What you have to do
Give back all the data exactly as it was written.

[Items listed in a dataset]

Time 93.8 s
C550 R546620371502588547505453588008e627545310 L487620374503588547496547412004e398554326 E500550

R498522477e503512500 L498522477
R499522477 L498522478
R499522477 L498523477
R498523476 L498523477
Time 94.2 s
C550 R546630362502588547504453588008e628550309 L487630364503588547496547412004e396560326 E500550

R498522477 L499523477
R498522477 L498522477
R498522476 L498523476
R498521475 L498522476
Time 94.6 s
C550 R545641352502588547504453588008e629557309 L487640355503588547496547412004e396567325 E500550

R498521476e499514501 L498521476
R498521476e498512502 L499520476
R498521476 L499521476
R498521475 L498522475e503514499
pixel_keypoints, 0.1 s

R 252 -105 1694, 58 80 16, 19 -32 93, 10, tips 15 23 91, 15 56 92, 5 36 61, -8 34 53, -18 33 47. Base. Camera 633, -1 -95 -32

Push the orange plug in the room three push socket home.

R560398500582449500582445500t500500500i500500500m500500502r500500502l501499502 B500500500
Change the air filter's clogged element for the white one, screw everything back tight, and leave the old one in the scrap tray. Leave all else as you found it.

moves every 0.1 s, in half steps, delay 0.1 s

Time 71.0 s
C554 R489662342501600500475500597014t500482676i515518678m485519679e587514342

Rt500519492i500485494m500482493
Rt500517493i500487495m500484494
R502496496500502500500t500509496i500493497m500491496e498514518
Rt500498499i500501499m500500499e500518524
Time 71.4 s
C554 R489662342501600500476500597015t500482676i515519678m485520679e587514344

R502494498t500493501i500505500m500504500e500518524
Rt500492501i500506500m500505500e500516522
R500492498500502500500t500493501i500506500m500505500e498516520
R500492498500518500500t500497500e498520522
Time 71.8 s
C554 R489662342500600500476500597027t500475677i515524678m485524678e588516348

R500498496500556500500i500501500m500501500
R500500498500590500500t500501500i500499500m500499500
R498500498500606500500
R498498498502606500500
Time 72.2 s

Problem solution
Time 93.8 s
C550 R546620371502588547505453588008e627545310 L487620374503588547496547412004e398554326 E500550

R498522477e503512500 L498522477
R499522477 L498522478
R499522477 L498523477
R498523476 L498523477
Time 94.2 s
C550 R546630362502588547504453588008e628550309 L487630364503588547496547412004e396560326 E500550

R498522477 L499523477
R498522477 L498522477
R498522476 L498523476
R498521475 L498522476
Time 94.6 s
C550 R545641352502588547504453588008e629557309 L487640355503588547496547412004e396567325 E500550

R498521476e499514501 L498521476
R498521476e498512502 L499520476
R498521476 L499521476
R498521475 L498522475e503514499
pixel_keypoints, 0.1 s

R 252 -105 1694, 58 80 16, 19 -32 93, 10, tips 15 23 91, 15 56 92, 5 36 61, -8 34 53, -18 33 47. Base. Camera 633, -1 -95 -32

Push the orange plug in the room three push socket home.

R560398500582449500582445500t500500500i500500500m500500502r500500502l501499502 B500500500
Change the air filter's clogged element for the white one, screw everything back tight, and leave the old one in the scrap tray. Leave all else as you found it.

moves every 0.1 s, in half steps, delay 0.1 s

Time 71.0 s
C554 R489662342501600500475500597014t500482676i515518678m485519679e587514342

Rt500519492i500485494m500482493
Rt500517493i500487495m500484494
R502496496500502500500t500509496i500493497m500491496e498514518
Rt500498499i500501499m500500499e500518524
Time 71.4 s
C554 R489662342501600500476500597015t500482676i515519678m485520679e587514344

R502494498t500493501i500505500m500504500e500518524
Rt500492501i500506500m500505500e500516522
R500492498500502500500t500493501i500506500m500505500e498516520
R500492498500518500500t500497500e498520522
Time 71.8 s
C554 R489662342500600500476500597027t500475677i515524678m485524678e588516348

R500498496500556500500i500501500m500501500
R500500498500590500500t500501500i500499500m500499500
R498500498500606500500
R498498498502606500500
Time 72.2 s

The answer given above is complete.